Cyber Alphabet Soup
Cyber Alphabet Soup: BEC and MFA
by Kate Sellers
Cybercrime has been rising significantly over the last several years. It’s probably on the list of “things that keep me up at night” for most business owners. There are ways to address concerns about cyberattacks and cybercrime, with cyber insurance being one of them. We’ve been talking to business owners about cyber insurance for about the last decade, and many of our customers have decided to protect their businesses with this coverage. Of course, proactively trying to limit your business’s vulnerability to cyberattacks is critical, as well.
Many data breach incidents stem from Business Email Compromise (“BEC”). BEC occurs when a cybercriminal accesses your business email account, or one of your employees’ email accounts. This can happen if the attacker guesses or finds a password. The cyber attacker may then be able to see all the emails in that account. Many email accounts are chock-full of confidential information that the attacker can exploit – a customer or patient’s personal information, including their financial information, or financial information about your business. If this happens, your business will be legally required to notify individuals whose personal information is reasonably believed to have been accessed, and this can be costly. Moreover, there can be other financial fallout from BEC, including harm to your business’s reputation.

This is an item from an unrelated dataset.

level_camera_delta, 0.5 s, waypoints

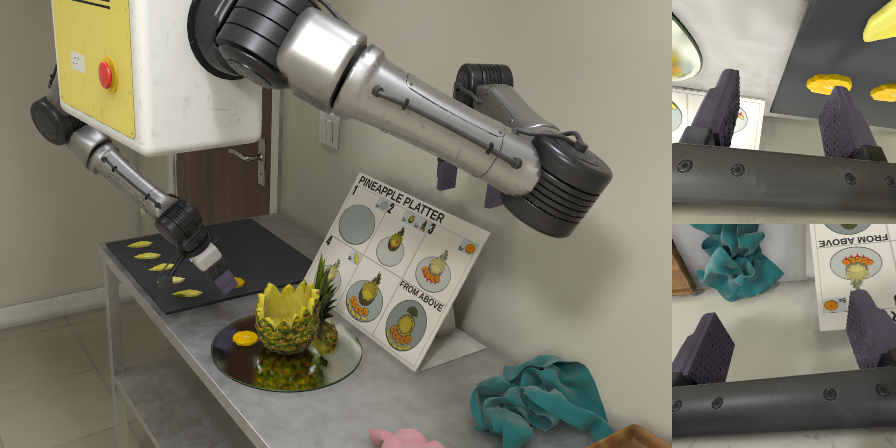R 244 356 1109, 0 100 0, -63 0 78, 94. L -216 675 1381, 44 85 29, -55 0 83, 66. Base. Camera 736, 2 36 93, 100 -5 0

The best way to prevent BEC is with another acronym – MFA, or Multi Factor Authentication. MFA is a cybersecurity enhancement that requires someone logging into an account to present two forms of credentials. The credentials can be from any of these three categories: something you know (like a password), something you have (like a smart card), or something you are (like your fingerprint). If your business is using MFA, and your password is compromised, a cyber attacker can’t access your account, because another form of verification is required to do so. This can take the form of a push notification to your cell phone, for example. There are free and low-cost alternatives available to enable MFA, which can help prevent most BEC. In turn, this helps your business avoid the costs associated with BEC, including harm to your business’s reputation. Most cyber insurers won’t consider placing coverage for your business if it isn’t using MFA for remote access of your system.
Taking a “belt and suspenders” approach – enhancing your cybersecurity measures with steps like MFA, plus purchasing a good cyber insurance policy – is the best way for business owners to get a good night’s sleep.